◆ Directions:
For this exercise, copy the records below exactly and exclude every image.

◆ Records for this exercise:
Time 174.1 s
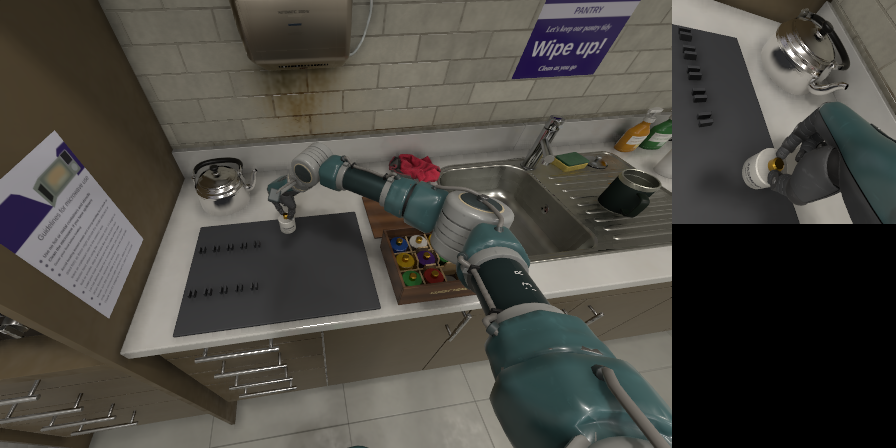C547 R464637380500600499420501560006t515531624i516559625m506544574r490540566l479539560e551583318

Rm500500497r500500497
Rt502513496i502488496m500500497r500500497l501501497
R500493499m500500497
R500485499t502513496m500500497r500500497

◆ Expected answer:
Time 174.1 s
C547 R464637380500600499420501560006t515531624i516559625m506544574r490540566l479539560e551583318

Rm500500497r500500497
Rt502513496i502488496m500500497r500500497l501501497
R500493499m500500497
R500485499t502513496m500500497r500500497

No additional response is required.